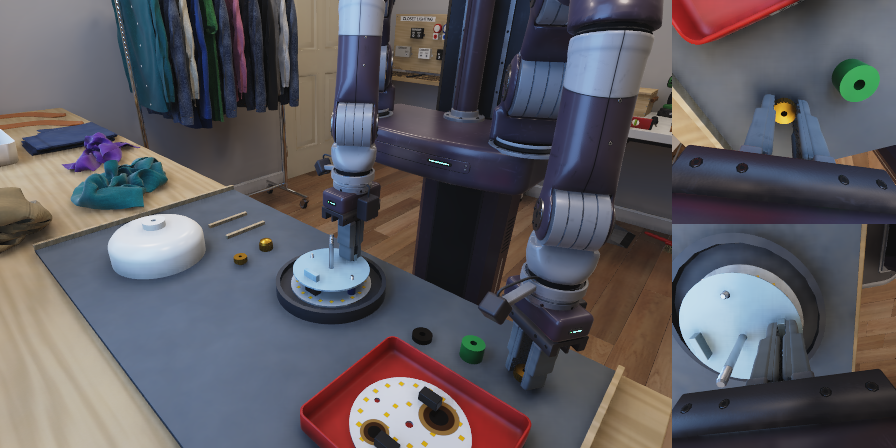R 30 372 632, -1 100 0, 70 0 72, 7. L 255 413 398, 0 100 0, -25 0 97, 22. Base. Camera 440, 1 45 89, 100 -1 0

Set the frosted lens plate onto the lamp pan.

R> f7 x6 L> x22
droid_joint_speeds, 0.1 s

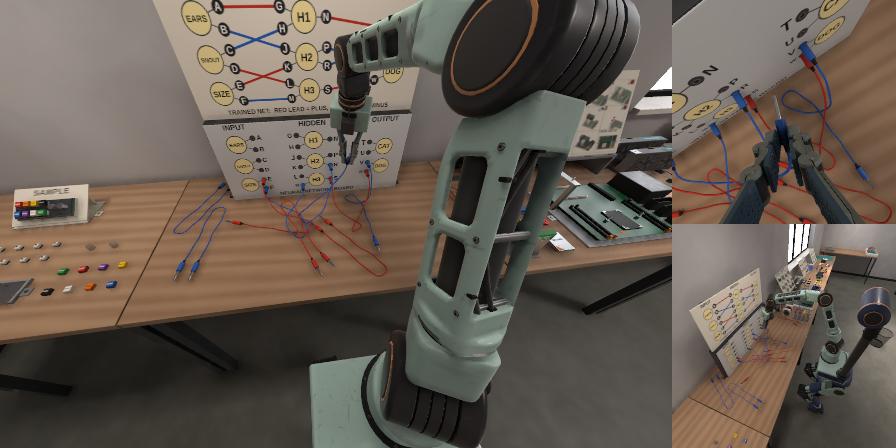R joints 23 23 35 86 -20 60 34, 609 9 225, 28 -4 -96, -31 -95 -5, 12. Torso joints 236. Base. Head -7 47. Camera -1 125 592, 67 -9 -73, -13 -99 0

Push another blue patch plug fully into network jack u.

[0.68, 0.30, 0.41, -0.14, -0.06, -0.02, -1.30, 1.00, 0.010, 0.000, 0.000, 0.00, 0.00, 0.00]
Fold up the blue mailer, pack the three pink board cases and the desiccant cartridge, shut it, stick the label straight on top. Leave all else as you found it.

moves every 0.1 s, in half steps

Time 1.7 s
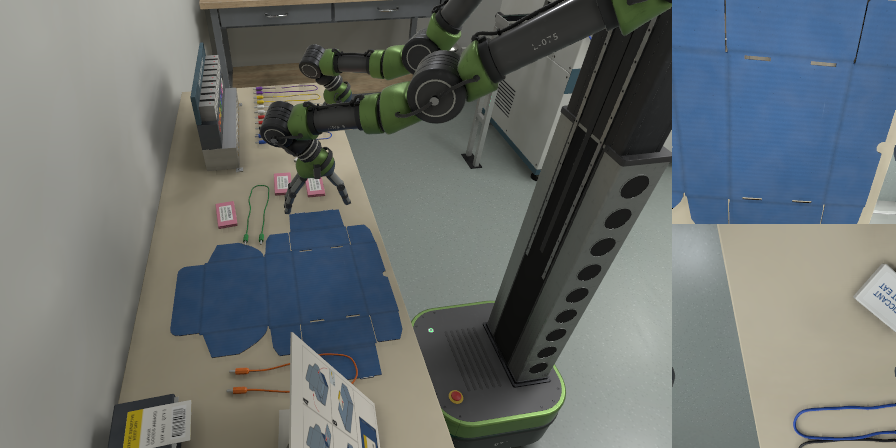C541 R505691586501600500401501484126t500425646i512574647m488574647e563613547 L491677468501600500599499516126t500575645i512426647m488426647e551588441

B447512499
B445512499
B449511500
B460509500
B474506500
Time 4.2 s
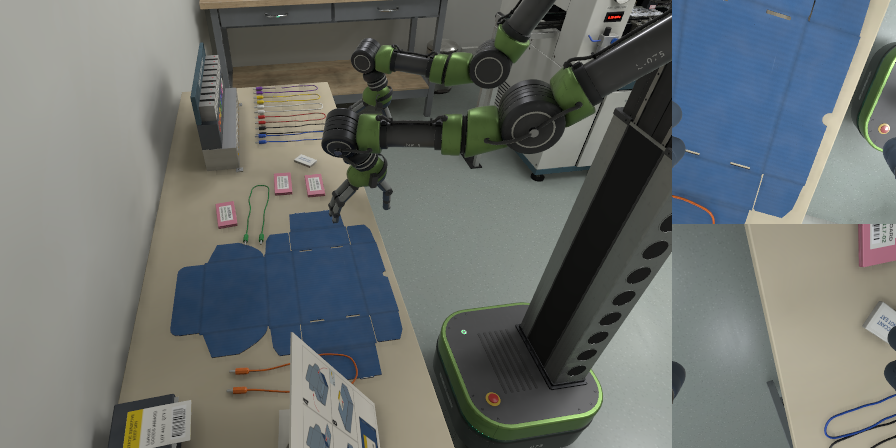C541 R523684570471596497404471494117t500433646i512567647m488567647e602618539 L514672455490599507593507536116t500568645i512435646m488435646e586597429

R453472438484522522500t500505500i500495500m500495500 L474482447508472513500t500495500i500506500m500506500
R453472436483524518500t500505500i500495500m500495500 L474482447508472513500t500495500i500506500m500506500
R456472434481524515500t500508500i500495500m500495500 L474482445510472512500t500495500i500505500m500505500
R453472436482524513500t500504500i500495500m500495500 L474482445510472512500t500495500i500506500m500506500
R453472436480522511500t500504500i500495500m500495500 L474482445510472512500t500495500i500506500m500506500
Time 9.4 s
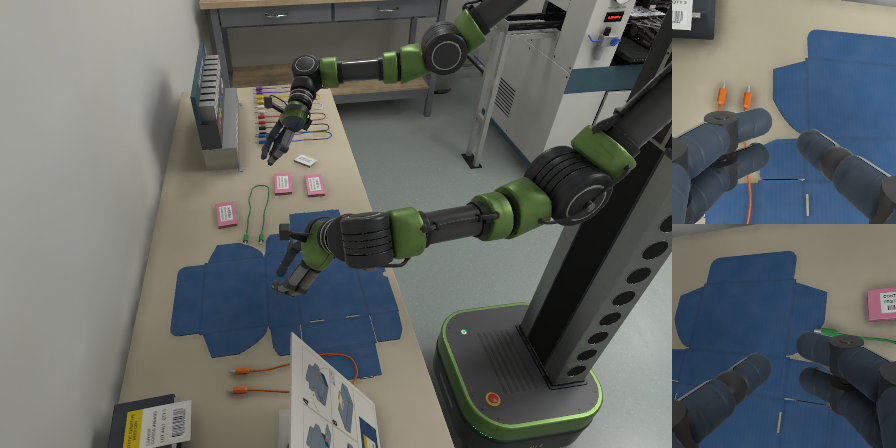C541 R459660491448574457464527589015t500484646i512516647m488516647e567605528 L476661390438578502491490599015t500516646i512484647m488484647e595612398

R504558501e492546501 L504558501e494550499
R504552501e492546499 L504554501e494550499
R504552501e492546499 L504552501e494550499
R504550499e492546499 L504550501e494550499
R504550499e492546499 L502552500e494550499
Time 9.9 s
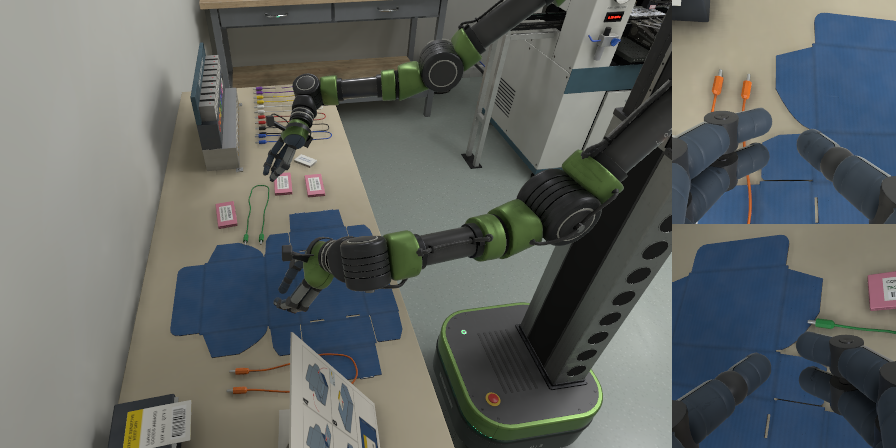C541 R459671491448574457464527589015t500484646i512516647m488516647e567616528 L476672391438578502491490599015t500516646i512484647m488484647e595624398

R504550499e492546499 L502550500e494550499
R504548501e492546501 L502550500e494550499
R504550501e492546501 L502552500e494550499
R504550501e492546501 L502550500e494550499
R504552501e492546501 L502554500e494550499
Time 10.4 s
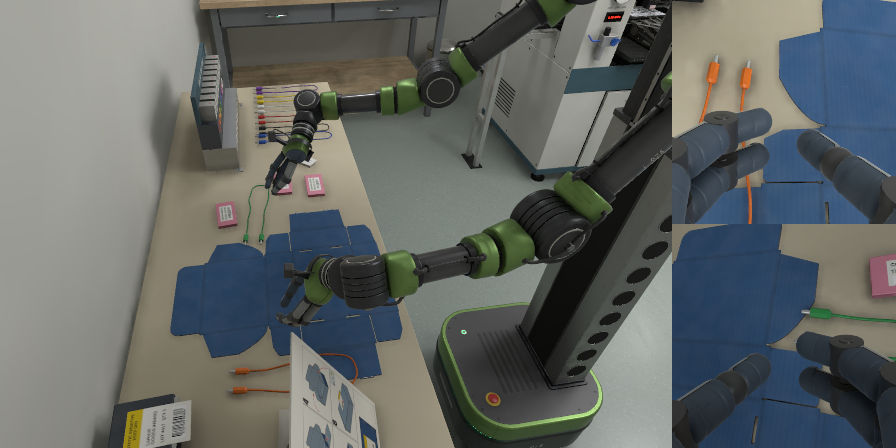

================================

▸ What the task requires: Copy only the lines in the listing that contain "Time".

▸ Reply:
Time 1.7 s
Time 4.2 s
Time 9.4 s
Time 9.9 s
Time 10.4 s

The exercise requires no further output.